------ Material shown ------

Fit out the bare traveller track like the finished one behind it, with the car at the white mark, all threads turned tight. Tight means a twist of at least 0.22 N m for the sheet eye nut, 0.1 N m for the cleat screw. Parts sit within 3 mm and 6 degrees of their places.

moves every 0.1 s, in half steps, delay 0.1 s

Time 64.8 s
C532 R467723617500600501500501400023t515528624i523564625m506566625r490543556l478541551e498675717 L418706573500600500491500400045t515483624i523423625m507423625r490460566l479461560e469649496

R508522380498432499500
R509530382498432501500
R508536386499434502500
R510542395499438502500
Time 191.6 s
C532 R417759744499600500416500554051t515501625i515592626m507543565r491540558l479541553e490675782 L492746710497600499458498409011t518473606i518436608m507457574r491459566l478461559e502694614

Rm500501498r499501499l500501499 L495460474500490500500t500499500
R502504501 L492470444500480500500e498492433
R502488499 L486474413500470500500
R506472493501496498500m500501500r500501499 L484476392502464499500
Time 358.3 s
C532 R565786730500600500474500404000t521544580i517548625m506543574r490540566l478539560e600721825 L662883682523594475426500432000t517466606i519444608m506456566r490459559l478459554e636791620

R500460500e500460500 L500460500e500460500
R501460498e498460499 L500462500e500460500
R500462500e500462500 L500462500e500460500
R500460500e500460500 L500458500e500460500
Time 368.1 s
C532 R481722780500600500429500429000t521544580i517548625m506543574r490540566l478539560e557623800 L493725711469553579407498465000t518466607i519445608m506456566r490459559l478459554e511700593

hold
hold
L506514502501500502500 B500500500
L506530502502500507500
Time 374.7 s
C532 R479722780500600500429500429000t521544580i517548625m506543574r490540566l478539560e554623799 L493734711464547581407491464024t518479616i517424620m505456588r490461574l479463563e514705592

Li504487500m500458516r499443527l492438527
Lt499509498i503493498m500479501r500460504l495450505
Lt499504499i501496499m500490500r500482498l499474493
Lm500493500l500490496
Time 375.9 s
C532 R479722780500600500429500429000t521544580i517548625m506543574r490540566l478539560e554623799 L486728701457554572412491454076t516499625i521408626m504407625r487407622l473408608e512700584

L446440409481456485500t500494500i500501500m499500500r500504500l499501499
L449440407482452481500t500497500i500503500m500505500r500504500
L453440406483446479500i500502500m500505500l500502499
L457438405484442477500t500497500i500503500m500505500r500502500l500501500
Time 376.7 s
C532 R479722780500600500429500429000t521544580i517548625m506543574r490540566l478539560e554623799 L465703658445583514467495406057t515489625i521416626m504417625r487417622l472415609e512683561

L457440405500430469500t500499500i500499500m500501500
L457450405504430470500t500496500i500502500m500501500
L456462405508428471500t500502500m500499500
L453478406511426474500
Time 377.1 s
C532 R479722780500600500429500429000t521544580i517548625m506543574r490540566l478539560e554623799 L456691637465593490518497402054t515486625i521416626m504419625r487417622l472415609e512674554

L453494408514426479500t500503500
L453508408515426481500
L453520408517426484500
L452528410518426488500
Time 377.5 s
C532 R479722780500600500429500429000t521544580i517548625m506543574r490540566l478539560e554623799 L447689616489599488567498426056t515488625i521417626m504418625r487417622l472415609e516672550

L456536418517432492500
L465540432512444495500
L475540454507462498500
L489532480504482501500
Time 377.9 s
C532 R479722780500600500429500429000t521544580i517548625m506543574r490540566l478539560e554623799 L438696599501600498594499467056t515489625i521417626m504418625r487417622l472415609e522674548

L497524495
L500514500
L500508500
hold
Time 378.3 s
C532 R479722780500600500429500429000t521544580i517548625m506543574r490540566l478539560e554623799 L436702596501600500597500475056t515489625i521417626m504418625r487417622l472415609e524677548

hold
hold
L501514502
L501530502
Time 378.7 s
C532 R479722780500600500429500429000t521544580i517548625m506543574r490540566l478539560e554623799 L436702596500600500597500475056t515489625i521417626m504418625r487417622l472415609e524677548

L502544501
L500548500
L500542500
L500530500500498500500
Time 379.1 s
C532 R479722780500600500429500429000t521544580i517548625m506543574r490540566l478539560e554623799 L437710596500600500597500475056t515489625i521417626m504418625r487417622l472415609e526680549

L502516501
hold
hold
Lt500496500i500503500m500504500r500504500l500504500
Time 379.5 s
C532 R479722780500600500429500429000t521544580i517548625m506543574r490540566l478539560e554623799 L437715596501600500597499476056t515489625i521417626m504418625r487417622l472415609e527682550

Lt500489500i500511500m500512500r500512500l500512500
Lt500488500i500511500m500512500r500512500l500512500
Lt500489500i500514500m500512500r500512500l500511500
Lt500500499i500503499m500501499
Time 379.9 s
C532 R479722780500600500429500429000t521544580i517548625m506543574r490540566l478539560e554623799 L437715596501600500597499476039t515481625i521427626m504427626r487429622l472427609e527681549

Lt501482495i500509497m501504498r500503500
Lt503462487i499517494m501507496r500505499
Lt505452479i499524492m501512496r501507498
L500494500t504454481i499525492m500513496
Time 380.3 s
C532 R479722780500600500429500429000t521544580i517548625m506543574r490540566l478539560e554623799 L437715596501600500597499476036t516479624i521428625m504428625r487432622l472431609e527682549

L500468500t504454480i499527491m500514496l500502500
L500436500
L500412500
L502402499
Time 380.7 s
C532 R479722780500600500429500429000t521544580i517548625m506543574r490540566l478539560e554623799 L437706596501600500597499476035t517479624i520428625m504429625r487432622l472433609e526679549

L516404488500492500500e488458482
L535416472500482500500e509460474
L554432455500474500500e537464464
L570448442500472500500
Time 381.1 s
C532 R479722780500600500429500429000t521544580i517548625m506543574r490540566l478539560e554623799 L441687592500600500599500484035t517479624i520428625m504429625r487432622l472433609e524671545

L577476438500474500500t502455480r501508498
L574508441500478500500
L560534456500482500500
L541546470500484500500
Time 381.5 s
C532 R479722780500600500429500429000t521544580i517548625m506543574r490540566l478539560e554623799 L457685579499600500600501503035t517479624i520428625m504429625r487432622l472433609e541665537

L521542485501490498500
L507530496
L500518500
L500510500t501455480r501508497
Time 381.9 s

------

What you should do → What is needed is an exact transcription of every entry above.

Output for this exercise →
Fit out the bare traveller track like the finished one behind it, with the car at the white mark, all threads turned tight. Tight means a twist of at least 0.22 N m for the sheet eye nut, 0.1 N m for the cleat screw. Parts sit within 3 mm and 6 degrees of their places.

moves every 0.1 s, in half steps, delay 0.1 s

Time 64.8 s
C532 R467723617500600501500501400023t515528624i523564625m506566625r490543556l478541551e498675717 L418706573500600500491500400045t515483624i523423625m507423625r490460566l479461560e469649496

R508522380498432499500
R509530382498432501500
R508536386499434502500
R510542395499438502500
Time 191.6 s
C532 R417759744499600500416500554051t515501625i515592626m507543565r491540558l479541553e490675782 L492746710497600499458498409011t518473606i518436608m507457574r491459566l478461559e502694614

Rm500501498r499501499l500501499 L495460474500490500500t500499500
R502504501 L492470444500480500500e498492433
R502488499 L486474413500470500500
R506472493501496498500m500501500r500501499 L484476392502464499500
Time 358.3 s
C532 R565786730500600500474500404000t521544580i517548625m506543574r490540566l478539560e600721825 L662883682523594475426500432000t517466606i519444608m506456566r490459559l478459554e636791620

R500460500e500460500 L500460500e500460500
R501460498e498460499 L500462500e500460500
R500462500e500462500 L500462500e500460500
R500460500e500460500 L500458500e500460500
Time 368.1 s
C532 R481722780500600500429500429000t521544580i517548625m506543574r490540566l478539560e557623800 L493725711469553579407498465000t518466607i519445608m506456566r490459559l478459554e511700593

hold
hold
L506514502501500502500 B500500500
L506530502502500507500
Time 374.7 s
C532 R479722780500600500429500429000t521544580i517548625m506543574r490540566l478539560e554623799 L493734711464547581407491464024t518479616i517424620m505456588r490461574l479463563e514705592

Li504487500m500458516r499443527l492438527
Lt499509498i503493498m500479501r500460504l495450505
Lt499504499i501496499m500490500r500482498l499474493
Lm500493500l500490496
Time 375.9 s
C532 R479722780500600500429500429000t521544580i517548625m506543574r490540566l478539560e554623799 L486728701457554572412491454076t516499625i521408626m504407625r487407622l473408608e512700584

L446440409481456485500t500494500i500501500m499500500r500504500l499501499
L449440407482452481500t500497500i500503500m500505500r500504500
L453440406483446479500i500502500m500505500l500502499
L457438405484442477500t500497500i500503500m500505500r500502500l500501500
Time 376.7 s
C532 R479722780500600500429500429000t521544580i517548625m506543574r490540566l478539560e554623799 L465703658445583514467495406057t515489625i521416626m504417625r487417622l472415609e512683561

L457440405500430469500t500499500i500499500m500501500
L457450405504430470500t500496500i500502500m500501500
L456462405508428471500t500502500m500499500
L453478406511426474500
Time 377.1 s
C532 R479722780500600500429500429000t521544580i517548625m506543574r490540566l478539560e554623799 L456691637465593490518497402054t515486625i521416626m504419625r487417622l472415609e512674554

L453494408514426479500t500503500
L453508408515426481500
L453520408517426484500
L452528410518426488500
Time 377.5 s
C532 R479722780500600500429500429000t521544580i517548625m506543574r490540566l478539560e554623799 L447689616489599488567498426056t515488625i521417626m504418625r487417622l472415609e516672550

L456536418517432492500
L465540432512444495500
L475540454507462498500
L489532480504482501500
Time 377.9 s
C532 R479722780500600500429500429000t521544580i517548625m506543574r490540566l478539560e554623799 L438696599501600498594499467056t515489625i521417626m504418625r487417622l472415609e522674548

L497524495
L500514500
L500508500
hold
Time 378.3 s
C532 R479722780500600500429500429000t521544580i517548625m506543574r490540566l478539560e554623799 L436702596501600500597500475056t515489625i521417626m504418625r487417622l472415609e524677548

hold
hold
L501514502
L501530502
Time 378.7 s
C532 R479722780500600500429500429000t521544580i517548625m506543574r490540566l478539560e554623799 L436702596500600500597500475056t515489625i521417626m504418625r487417622l472415609e524677548

L502544501
L500548500
L500542500
L500530500500498500500
Time 379.1 s
C532 R479722780500600500429500429000t521544580i517548625m506543574r490540566l478539560e554623799 L437710596500600500597500475056t515489625i521417626m504418625r487417622l472415609e526680549

L502516501
hold
hold
Lt500496500i500503500m500504500r500504500l500504500
Time 379.5 s
C532 R479722780500600500429500429000t521544580i517548625m506543574r490540566l478539560e554623799 L437715596501600500597499476056t515489625i521417626m504418625r487417622l472415609e527682550

Lt500489500i500511500m500512500r500512500l500512500
Lt500488500i500511500m500512500r500512500l500512500
Lt500489500i500514500m500512500r500512500l500511500
Lt500500499i500503499m500501499
Time 379.9 s
C532 R479722780500600500429500429000t521544580i517548625m506543574r490540566l478539560e554623799 L437715596501600500597499476039t515481625i521427626m504427626r487429622l472427609e527681549

Lt501482495i500509497m501504498r500503500
Lt503462487i499517494m501507496r500505499
Lt505452479i499524492m501512496r501507498
L500494500t504454481i499525492m500513496
Time 380.3 s
C532 R479722780500600500429500429000t521544580i517548625m506543574r490540566l478539560e554623799 L437715596501600500597499476036t516479624i521428625m504428625r487432622l472431609e527682549

L500468500t504454480i499527491m500514496l500502500
L500436500
L500412500
L502402499
Time 380.7 s
C532 R479722780500600500429500429000t521544580i517548625m506543574r490540566l478539560e554623799 L437706596501600500597499476035t517479624i520428625m504429625r487432622l472433609e526679549

L516404488500492500500e488458482
L535416472500482500500e509460474
L554432455500474500500e537464464
L570448442500472500500
Time 381.1 s
C532 R479722780500600500429500429000t521544580i517548625m506543574r490540566l478539560e554623799 L441687592500600500599500484035t517479624i520428625m504429625r487432622l472433609e524671545

L577476438500474500500t502455480r501508498
L574508441500478500500
L560534456500482500500
L541546470500484500500
Time 381.5 s
C532 R479722780500600500429500429000t521544580i517548625m506543574r490540566l478539560e554623799 L457685579499600500600501503035t517479624i520428625m504429625r487432622l472433609e541665537

L521542485501490498500
L507530496
L500518500
L500510500t501455480r501508497
Time 381.9 s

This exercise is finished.